Elle n’est cependant pas sûre de vouloir changer. Elle apprécie par exemple de n’être jamais « hantée » par une image. Même les plus effrayantes disparaissent de son esprit une fois la photo couverte, les yeux fermés ou la télévision éteinte. Elle ne peut pas non plus s’empêcher de sourire devant ceux qui « s’énervent sur l’adaptation d’un roman en film parce que l’acteur ne correspond pas à ce qu’ils avaient imaginé ».
Pour elle, qui adore lire mais saute toujours les passages descriptifs qui ne lui ont jamais rien évoqué, « l’erreur de casting n’existe pas ». Pas plus que la déception en découvrant un lieu ou une personne qui ne correspondrait pas à l’image qu’elle s’en serait faite.
« On ne perçoit pas qu’avec les yeux »
Ces aphantasiques s’estiment-ils pour autant dépourvus d’imagination ? Laura l’assure, elle est incapable de dessiner un monde dans son esprit, mais elle sait imaginer « des scénarios, des concepts et surtout des sons ». « J’ai une véritable radio dans la tête ! », dit-elle.
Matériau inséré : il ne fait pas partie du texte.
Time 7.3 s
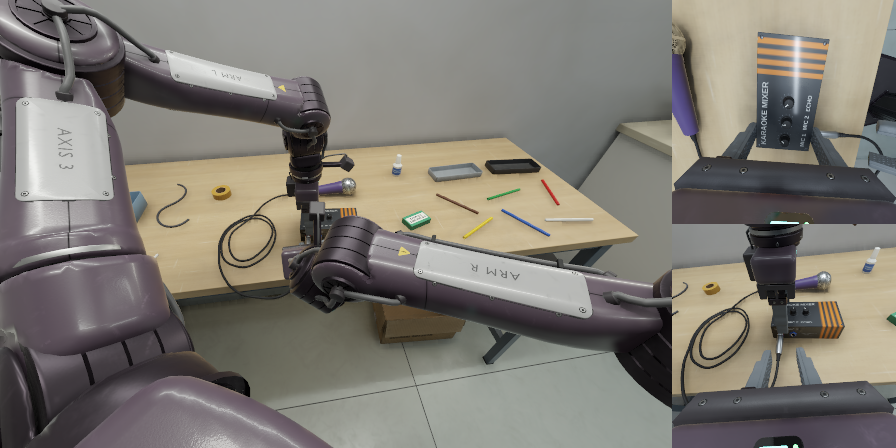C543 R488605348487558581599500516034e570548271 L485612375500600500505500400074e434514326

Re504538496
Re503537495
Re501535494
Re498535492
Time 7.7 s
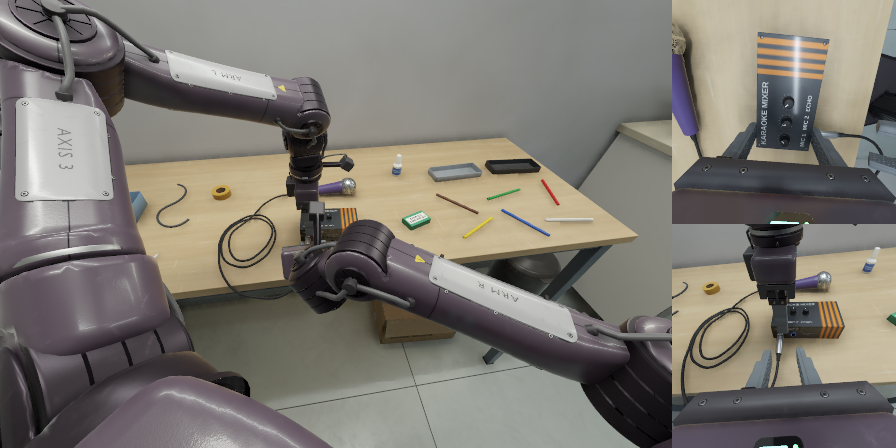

Julien, lui, voulait même être écrivain lorsqu’il était plus jeune, il pratique la musique, dessine très bien et se dit « plutôt créatif ». Une affirmation qui n’a rien de paradoxal pour le Dr Zeman :
« La visualisation est un aspect important de l’imagination pour la plupart d’entre nous, mais de nombreuses personnes aphantasiques sont très créatives, dans le domaine des sciences comme des arts. »
Patrick non plus ne croit pas que son aphantasie l’empêche d’imaginer et de s’évader. « On ne perçoit pas qu’avec les yeux, assure cet hypnothérapeute, passionné de poésie et de photographie. Lorsque j’invente, que je me projette, j’imagine avec tous les autres sens, c’est peut-être ce qui me permet d’être créatif, différent des autres. J’encode juste le monde avec des données qui ne sont pas visuelles. » Comme pour souligner que l’imagination porte parfois mal son nom.